Play around with the data

What's Spencer doing on a Monday?

'dow' means 'day of the week'. The values will be from 0 to 6 (Sunday to Saturday).

SELECT *, date_part('dow', timestamp) as dow
FROM spencer_the_cat
WHERE date_part('dow', timestamp) = 1

Let's look at paths by day of the week

Connect points with ST_MakeLine

SELECT
  ST_Transform(
    ST_MakeLine(the_geom ORDER BY timestamp),
    3857) As the_geom_webmercator,
    min(cartodb_id) As cartodb_id
FROM spencer_the_cat
WHERE date_part('dow', timestamp) = 1

Different days of the week

SELECT
  ST_Transform(
    ST_MakeLine(the_geom ORDER BY timestamp),
    3857) As the_geom_webmercator,
    min(cartodb_id) As cartodb_id,
  date_part('dow', timestamp)
FROM spencer_the_cat
GROUP BY date_part('dow', timestamp)

Where is Spencer fast?

We can use the change in place (our dx) and change in time (dt) to find the upper bound for the speed of little spencer:

with cte as (
SELECT
  timestamp,
  EXTRACT(epoch FROM (timestamp - lag(timestamp, 1) OVER (ORDER BY timestamp asc))) as time_diff,
  ST_Distance(
    the_geom::geography,
    (lag(the_geom::geography, 1) OVER (ORDER BY timestamp asc))) as dist, the_geom, cartodb_id, the_geom_webmercator
  FROM spencer_the_cat
ORDER BY timestamp asc)

SELECT dist / time_diff as velocity, cartodb_id, the_geom, the_geom_webmercator
FROM cte

Which house does Spencer probably live in?

To guess this, we might want to use the outlines of houses to look for the number of times Spencer intersected a house.

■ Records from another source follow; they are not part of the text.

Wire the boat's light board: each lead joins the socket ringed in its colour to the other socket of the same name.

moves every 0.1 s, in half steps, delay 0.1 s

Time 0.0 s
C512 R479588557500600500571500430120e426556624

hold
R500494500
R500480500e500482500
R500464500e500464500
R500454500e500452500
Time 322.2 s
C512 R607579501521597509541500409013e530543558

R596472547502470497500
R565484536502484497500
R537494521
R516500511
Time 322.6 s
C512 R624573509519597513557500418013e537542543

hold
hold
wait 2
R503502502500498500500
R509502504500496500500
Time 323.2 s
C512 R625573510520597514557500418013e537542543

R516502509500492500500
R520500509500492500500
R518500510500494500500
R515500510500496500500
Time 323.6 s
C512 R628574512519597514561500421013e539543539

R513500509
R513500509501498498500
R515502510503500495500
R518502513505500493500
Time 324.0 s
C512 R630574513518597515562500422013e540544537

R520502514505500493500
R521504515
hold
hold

We can import that data from here:

http://andrew.cartodb.com/api/v2/sql?q=SELECT%20*%20FROM%20cambridge_buildings%20ORDER%20BY%20the_geom%20%3C-%3E%20CDB_LatLng(42.374444,%20-71.116944)%20LIMIT%2010&format=geojson&filename=spencer_houses

The data's originally from MassGIS's Building Structures dataset.

To find out the number of house 'touches' Spencer has, let's first add a new column to store that information.

UPDATE structures_poly_9
SET n_spencer =
  (SELECT count(*)
   FROM spencer_the_cat
  WHERE ST_Intersects(the_geom, structures_poly_9.the_geom))

Let's turn the building to their centroids, and then visualize by the number of touches:

SELECT
  ST_Centroid(the_geom_webmercator) As the_geom_webmercator,
  n_spencer,
  cartodb_id
FROM
  structures_poly_9

Yellow Taxi Origin/Destination

This dataset of taxi trips (origin/destination pairs) for all trips from Aug 21, 2015 at 4 a.m. to 24 hours later.

Copy this link and import into your account:

http://eschbacher.cartodb.com/api/v2/sql?q=SELECT%20*%20from%20taxi_aug_21_22_2015&format=csv&filename=taxi_aug_21_22_2015

The Data dictionary for this data is hosted on TLC's website.

Origin/Destination

Let's look at 100 of the trips:

SELECT
  ST_Transform(
    ST_MakeLine(
      CDB_LatLng(pickup_latitude, pickup_longitude),
      CDB_LatLng(dropoff_latitude, dropoff_longitude)),
    3857) As the_geom_webmercator,
  cartodb_id
FROM
  taxi_aug_21_22_2015
LIMIT 100

Pickups or Dropoffs very near Goldman Sachs (200 West St.)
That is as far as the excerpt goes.